In this case, under various conditions including a condition that a performance sound
is generated according to a target fundamental frequency or a condition that a performance
sound whose fundamental frequency is deviated from the target fundamental frequency
is generated, a performance sound is generated and the fundamental frequency thereof
is estimated. Under each of the conditions, while weights for the first similarity
and second similarity are varied, the third similarity between the probability density
function of a fundamental frequency and the probability density function of the target
fundamental frequency is calculated. A known decision/analysis technique is used to
balance the weights for the first similarity and second similarity so as to obtain
the third similarity that simplifies discrimination for deciding whether the fundamental
frequency of a performance sound and the target fundamental frequency correspond with
each other. Aside from the known decision/analysis technique, a technique known as
a neural network or a support vector machine (SVM) may be adopted.
[0069]
(2) In the aforesaid embodiment, instead of executing the similarity assessment processing
116 and correspondence decision processing 117, a marked peak may be selected from
values of the probability density function of a fundamental frequency obtained through
the fundamental frequency estimation processing 115. Based on a degree of correspondence
between a fundamental frequency relevant to the peak and a target fundamental frequency,
a decision may be made whether a performance has been conducted at a correct pitch.
[0070]
(3) Sample data of an acoustic signal obtained by recording an instrumental performance
that can be regarded as an exemplar may be used as composition data. Fundamental frequency
estimation processing may be performed on the composition data in order to obtain
a target fundamental frequency of a performance sound which a user should generate.

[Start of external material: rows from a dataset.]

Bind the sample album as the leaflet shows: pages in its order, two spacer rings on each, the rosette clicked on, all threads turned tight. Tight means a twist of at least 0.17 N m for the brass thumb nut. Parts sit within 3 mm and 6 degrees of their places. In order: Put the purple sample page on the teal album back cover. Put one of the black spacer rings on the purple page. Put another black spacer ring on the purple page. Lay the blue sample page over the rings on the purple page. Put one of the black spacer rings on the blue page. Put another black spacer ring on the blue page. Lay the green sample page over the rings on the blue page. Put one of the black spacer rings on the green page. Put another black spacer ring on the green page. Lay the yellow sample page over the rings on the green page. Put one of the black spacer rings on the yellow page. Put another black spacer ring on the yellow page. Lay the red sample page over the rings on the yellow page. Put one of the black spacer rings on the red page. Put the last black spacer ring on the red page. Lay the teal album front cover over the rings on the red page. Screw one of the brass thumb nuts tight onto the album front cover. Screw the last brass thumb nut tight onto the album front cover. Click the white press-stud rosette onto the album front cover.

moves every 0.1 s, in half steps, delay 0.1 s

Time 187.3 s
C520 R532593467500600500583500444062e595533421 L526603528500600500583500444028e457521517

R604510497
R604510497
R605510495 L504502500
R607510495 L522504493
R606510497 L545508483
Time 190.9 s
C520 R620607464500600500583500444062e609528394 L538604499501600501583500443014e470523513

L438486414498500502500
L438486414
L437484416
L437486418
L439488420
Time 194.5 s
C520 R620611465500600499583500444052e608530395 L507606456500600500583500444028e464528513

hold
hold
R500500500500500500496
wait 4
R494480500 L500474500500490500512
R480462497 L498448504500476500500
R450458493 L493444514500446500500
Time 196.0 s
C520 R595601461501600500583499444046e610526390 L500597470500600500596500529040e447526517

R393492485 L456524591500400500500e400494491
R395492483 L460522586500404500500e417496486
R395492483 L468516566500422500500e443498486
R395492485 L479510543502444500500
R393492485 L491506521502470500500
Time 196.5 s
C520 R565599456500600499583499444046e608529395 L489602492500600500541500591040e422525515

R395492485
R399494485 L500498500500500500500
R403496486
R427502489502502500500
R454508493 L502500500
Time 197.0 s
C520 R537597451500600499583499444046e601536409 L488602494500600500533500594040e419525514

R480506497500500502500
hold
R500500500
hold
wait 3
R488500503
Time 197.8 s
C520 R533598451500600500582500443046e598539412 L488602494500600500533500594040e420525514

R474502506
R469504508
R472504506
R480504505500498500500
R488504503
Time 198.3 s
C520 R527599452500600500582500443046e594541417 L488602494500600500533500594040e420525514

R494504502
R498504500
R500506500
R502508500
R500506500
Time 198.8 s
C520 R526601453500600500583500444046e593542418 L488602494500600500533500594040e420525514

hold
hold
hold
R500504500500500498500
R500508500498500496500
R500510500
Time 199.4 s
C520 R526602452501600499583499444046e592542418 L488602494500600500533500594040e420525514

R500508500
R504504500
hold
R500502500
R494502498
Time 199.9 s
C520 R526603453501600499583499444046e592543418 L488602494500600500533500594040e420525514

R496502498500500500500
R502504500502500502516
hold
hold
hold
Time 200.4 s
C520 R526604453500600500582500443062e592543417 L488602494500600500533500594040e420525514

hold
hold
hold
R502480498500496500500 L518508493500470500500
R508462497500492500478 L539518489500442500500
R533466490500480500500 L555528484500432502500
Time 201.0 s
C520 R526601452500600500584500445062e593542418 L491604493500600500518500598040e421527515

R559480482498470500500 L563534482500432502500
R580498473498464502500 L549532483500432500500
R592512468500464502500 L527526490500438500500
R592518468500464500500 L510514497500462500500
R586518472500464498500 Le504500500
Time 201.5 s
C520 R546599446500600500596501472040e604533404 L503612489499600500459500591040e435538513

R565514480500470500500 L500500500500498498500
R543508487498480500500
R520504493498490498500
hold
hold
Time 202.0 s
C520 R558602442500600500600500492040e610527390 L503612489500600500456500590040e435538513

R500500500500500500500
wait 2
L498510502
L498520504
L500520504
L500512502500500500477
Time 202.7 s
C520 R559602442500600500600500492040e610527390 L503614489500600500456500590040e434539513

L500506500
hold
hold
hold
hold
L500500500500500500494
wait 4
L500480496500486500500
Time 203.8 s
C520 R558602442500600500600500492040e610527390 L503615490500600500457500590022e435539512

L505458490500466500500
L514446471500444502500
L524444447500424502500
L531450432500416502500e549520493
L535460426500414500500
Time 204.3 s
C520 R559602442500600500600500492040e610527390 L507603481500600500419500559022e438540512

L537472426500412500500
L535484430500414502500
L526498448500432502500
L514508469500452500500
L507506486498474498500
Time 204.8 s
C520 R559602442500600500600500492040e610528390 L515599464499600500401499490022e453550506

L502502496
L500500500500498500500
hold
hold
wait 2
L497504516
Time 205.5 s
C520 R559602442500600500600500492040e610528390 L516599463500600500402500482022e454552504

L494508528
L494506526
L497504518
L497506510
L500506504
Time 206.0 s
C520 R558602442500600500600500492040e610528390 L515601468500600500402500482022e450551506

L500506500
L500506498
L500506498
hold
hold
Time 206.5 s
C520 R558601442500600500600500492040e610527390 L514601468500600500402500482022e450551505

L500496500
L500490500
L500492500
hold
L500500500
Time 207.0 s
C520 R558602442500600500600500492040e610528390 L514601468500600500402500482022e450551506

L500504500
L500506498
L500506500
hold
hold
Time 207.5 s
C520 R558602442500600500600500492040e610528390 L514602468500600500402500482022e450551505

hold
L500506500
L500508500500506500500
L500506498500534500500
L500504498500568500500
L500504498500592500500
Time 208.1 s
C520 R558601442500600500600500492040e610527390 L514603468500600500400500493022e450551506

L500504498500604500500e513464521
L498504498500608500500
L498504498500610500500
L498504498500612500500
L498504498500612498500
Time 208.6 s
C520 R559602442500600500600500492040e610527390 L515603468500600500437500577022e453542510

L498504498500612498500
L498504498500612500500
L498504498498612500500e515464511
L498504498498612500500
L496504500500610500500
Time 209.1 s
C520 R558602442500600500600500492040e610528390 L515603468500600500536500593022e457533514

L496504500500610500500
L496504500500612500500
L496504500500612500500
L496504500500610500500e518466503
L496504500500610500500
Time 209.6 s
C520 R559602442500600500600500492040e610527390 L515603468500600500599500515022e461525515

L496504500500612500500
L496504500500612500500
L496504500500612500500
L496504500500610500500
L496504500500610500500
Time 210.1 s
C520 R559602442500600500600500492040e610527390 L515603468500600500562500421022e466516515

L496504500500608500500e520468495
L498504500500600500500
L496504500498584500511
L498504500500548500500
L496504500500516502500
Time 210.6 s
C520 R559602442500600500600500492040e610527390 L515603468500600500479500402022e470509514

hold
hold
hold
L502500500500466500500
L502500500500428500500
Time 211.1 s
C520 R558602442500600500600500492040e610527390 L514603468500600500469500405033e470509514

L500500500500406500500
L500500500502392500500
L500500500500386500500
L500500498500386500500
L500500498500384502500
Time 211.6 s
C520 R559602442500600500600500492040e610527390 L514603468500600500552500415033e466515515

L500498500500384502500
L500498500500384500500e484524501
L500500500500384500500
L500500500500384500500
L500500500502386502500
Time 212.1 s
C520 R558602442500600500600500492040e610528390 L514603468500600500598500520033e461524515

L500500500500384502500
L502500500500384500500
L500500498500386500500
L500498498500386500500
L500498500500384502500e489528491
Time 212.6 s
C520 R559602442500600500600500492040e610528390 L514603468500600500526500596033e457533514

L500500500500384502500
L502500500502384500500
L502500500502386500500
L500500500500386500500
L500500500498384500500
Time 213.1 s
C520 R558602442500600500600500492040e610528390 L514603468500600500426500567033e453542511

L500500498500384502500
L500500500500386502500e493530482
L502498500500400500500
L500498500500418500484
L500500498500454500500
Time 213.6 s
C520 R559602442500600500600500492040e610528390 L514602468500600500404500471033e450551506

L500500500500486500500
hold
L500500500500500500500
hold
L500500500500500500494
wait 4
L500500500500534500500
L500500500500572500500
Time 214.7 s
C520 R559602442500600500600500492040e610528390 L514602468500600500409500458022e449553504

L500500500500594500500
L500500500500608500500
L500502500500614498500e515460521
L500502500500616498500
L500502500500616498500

Specifically, in Fig. 1, aside from the fundamental frequency estimation processing
115 for estimating the fundamental frequency of a performance sound collected by the
sound collection unit 104, fundamental frequency estimation processing for estimating
the fundamental frequency of an exemplary performance sound using composition data
(sample data of the exemplary performance sound) for a performance position sampled
through the performance position control processing 112 is included. The fundamental
frequency of the exemplary performance sound estimated through the fundamental frequency
estimation processing is adopted as a target fundamental frequency. In this mode,
the performance sound of the exemplary performance may be collected by the sound collection
unit 104, and an acoustic signal sent from the sound collection unit 104 may be stored
as composition data of the exemplary performance in the composition memory unit 105.